Por Fernando Pascual

Las heridas en el cuerpo pueden ser superficiales o profundas, provocar daños pequeños o grandes.

Las heridas en el alma pueden ser ligeras o serias, pero no se comportan como las heridas físicas.

Porque en muchos casos cada corazón puede reaccionar de manera diferente ante un insulto, una traición, un desprecio, un fracaso, y hacerse «invulnerable» o sumamente frágil.

Lo que ocurre tras la ofensa depende, en buena parte, de uno mismo. Por eso hay quienes salen airosos de ataques muy graves, mientras otros naufragan por una simple alusión crítica.

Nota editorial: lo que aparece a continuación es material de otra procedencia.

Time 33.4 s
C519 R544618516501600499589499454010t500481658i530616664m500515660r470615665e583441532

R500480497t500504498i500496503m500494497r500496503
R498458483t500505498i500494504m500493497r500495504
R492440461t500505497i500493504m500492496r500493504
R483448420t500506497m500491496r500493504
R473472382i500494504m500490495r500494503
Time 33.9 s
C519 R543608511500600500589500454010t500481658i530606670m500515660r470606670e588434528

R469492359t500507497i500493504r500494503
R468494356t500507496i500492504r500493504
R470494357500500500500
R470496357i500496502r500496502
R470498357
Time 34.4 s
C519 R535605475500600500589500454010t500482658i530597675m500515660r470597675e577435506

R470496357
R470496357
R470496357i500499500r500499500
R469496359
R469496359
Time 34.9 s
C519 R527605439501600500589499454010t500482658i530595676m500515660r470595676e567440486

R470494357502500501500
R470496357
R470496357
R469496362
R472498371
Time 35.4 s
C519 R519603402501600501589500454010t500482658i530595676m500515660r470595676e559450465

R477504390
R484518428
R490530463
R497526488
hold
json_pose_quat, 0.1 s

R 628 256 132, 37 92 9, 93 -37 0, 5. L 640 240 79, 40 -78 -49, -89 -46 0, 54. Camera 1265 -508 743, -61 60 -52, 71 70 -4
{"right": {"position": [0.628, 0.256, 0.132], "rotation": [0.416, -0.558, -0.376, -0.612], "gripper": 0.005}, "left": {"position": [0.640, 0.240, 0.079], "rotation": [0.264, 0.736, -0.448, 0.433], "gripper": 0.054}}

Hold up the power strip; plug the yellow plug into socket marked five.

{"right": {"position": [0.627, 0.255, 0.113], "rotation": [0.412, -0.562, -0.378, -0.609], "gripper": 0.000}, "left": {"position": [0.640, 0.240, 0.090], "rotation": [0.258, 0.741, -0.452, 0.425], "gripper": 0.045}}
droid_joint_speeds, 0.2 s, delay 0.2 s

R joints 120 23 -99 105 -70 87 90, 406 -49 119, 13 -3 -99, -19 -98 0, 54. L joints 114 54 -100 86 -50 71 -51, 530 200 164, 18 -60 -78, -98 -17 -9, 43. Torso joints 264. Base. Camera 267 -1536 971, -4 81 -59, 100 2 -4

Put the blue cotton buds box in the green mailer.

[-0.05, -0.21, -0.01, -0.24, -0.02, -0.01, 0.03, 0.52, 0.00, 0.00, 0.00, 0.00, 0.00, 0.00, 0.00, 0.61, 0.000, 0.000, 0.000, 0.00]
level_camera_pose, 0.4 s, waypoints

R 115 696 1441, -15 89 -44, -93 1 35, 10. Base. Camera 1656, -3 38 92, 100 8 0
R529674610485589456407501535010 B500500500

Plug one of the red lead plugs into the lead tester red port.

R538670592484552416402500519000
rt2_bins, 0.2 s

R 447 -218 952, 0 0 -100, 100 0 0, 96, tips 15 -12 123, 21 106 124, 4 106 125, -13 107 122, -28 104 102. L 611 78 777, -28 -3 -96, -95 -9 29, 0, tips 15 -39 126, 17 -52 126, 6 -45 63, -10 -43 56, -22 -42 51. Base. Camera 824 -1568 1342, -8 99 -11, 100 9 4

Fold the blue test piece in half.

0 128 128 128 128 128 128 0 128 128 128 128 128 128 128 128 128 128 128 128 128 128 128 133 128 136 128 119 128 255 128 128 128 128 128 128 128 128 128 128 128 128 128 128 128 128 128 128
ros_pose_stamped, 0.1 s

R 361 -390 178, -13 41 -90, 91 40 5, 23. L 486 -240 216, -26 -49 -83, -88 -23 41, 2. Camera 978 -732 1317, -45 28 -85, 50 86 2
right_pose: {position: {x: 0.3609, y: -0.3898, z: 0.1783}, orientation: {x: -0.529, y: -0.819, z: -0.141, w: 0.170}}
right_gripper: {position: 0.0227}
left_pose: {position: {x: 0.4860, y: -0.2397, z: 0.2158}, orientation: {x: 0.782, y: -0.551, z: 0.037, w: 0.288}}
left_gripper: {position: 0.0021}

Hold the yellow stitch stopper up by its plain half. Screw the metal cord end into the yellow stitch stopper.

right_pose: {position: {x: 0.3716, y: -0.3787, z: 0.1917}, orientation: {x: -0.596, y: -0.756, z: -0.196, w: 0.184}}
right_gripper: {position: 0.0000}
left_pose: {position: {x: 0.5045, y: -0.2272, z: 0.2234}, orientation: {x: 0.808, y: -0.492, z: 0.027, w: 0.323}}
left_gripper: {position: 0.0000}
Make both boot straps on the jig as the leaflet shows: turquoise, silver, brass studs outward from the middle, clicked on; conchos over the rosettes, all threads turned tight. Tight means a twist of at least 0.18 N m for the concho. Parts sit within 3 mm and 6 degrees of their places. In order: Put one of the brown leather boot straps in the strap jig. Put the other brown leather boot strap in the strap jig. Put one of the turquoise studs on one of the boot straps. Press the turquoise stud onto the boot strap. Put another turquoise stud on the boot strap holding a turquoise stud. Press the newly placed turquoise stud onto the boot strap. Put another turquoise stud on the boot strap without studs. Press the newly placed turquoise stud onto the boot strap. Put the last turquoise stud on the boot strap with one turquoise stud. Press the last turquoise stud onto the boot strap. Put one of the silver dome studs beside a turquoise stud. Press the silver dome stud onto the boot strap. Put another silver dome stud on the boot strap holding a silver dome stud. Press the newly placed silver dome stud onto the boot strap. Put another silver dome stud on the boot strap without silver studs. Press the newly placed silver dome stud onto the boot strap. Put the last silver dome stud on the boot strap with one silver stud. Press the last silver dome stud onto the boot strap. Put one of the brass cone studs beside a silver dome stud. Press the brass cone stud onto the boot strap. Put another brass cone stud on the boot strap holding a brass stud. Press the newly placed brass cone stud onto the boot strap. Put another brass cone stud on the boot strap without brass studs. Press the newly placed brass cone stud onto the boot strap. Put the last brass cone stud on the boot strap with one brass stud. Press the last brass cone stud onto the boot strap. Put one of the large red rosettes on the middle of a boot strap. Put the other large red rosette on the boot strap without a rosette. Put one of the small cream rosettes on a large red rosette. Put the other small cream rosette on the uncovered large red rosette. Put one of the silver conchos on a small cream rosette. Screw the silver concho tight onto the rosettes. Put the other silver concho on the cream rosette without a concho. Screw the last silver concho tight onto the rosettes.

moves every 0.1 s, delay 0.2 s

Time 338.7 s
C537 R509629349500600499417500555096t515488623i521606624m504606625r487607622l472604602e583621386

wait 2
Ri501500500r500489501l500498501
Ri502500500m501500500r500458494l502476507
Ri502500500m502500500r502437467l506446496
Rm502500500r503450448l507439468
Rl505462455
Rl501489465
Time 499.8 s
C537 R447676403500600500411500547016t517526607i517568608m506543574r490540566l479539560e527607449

Hay barreras protectoras que cada uno puede poner en su corazón. Según esas barreras, tendrá más energía para superar los reveses, o más vulnerabilidad cuando se produce un contratiempo.

No todo, desde luego, está en nuestro poder. Porque hay hechos que rompen cualquier coraza y penetran hasta lo más íntimo de cada uno.

Entonces, ¿cómo seguir en camino? ¿Cómo actuar ante las mil posibilidades y sorpresas, algunas buenas, otras malas, que nos llegan continuamente?

Si en nuestro interior hay un amor fuerte y seguro, si hemos aprendido que en esta vida nada tiene permanencia, si desconfiamos sanamente de las apariencias, estaremos mejor preparados para no sucumbir al primer golpe.

El amor que todo lo soporta, lo sabemos, se llama caridad, y tiene su origen en Dios. Además, «sabemos que en todas las cosas interviene Dios para bien de los que le aman» (Rm 8,28).

La vida sigue su camino. Llegarán golpes y reveses. Habrá heridas. Con esperanza, con paciencia, con humildad, con la mirada puesta en Dios, y con la ayuda en tantos corazones buenos, seremos capaces de superar la prueba y avanzar serenamente hacia la meta definitiva: el encuentro con el Padre que nos ama.